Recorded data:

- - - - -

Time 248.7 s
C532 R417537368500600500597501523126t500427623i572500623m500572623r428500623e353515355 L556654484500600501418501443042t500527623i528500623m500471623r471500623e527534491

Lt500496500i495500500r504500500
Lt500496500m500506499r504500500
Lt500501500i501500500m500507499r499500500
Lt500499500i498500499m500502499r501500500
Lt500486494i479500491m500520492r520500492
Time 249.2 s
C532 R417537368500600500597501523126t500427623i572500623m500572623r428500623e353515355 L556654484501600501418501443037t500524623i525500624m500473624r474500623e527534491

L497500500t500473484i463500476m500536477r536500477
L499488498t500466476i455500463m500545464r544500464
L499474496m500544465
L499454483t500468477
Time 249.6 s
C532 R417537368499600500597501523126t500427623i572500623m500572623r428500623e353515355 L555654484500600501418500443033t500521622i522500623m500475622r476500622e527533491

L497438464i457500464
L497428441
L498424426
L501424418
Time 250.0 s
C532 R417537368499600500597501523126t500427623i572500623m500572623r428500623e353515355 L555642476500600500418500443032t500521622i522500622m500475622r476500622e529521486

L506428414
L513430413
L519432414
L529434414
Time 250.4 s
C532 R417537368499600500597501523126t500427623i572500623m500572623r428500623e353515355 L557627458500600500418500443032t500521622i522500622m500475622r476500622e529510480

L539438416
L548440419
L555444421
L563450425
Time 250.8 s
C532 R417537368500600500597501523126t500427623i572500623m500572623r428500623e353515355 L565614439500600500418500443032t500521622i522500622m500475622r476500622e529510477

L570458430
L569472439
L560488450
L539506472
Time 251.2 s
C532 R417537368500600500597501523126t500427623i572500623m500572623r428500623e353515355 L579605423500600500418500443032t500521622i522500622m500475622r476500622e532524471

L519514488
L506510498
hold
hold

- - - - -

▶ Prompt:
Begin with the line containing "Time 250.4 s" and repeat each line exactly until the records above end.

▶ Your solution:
Time 250.4 s
C532 R417537368499600500597501523126t500427623i572500623m500572623r428500623e353515355 L557627458500600500418500443032t500521622i522500622m500475622r476500622e529510480

L539438416
L548440419
L555444421
L563450425
Time 250.8 s
C532 R417537368500600500597501523126t500427623i572500623m500572623r428500623e353515355 L565614439500600500418500443032t500521622i522500622m500475622r476500622e529510477

L570458430
L569472439
L560488450
L539506472
Time 251.2 s
C532 R417537368500600500597501523126t500427623i572500623m500572623r428500623e353515355 L579605423500600500418500443032t500521622i522500622m500475622r476500622e532524471

L519514488
L506510498
hold
hold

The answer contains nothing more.